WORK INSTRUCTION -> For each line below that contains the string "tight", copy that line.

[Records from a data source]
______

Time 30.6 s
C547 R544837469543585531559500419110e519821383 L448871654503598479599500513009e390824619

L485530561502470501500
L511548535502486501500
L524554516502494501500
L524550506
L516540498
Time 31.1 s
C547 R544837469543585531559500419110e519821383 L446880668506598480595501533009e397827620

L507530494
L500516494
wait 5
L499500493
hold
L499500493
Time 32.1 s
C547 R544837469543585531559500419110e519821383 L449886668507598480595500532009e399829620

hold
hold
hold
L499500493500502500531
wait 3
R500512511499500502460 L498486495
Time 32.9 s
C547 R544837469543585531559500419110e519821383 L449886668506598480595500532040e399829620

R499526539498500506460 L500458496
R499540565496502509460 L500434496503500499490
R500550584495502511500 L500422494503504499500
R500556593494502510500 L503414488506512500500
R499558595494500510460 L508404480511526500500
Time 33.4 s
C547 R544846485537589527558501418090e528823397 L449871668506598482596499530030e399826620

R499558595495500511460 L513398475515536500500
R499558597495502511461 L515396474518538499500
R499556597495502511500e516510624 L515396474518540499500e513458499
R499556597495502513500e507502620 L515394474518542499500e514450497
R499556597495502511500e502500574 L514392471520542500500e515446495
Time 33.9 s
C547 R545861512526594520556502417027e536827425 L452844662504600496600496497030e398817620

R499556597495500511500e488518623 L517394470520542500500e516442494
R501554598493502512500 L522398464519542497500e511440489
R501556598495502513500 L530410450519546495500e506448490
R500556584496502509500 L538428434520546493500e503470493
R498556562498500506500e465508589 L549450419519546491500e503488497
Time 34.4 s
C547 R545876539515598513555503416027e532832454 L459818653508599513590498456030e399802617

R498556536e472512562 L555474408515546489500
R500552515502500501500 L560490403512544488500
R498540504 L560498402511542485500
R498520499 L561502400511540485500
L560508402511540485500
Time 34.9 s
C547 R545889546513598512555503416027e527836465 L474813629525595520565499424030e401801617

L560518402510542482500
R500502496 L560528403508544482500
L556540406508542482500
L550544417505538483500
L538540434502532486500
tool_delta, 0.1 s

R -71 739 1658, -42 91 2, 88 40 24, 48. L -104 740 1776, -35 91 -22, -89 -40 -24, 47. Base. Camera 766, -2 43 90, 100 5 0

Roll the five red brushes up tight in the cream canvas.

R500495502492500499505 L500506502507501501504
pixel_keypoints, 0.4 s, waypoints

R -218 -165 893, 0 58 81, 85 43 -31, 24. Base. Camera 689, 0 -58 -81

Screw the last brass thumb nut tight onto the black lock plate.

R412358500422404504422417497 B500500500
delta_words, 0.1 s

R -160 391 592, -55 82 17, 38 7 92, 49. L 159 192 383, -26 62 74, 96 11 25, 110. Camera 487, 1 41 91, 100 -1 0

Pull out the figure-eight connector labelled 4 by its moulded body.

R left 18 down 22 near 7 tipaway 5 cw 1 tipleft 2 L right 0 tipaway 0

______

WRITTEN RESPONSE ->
Roll the five red brushes up tight in the cream canvas.
Screw the last brass thumb nut tight onto the black lock plate.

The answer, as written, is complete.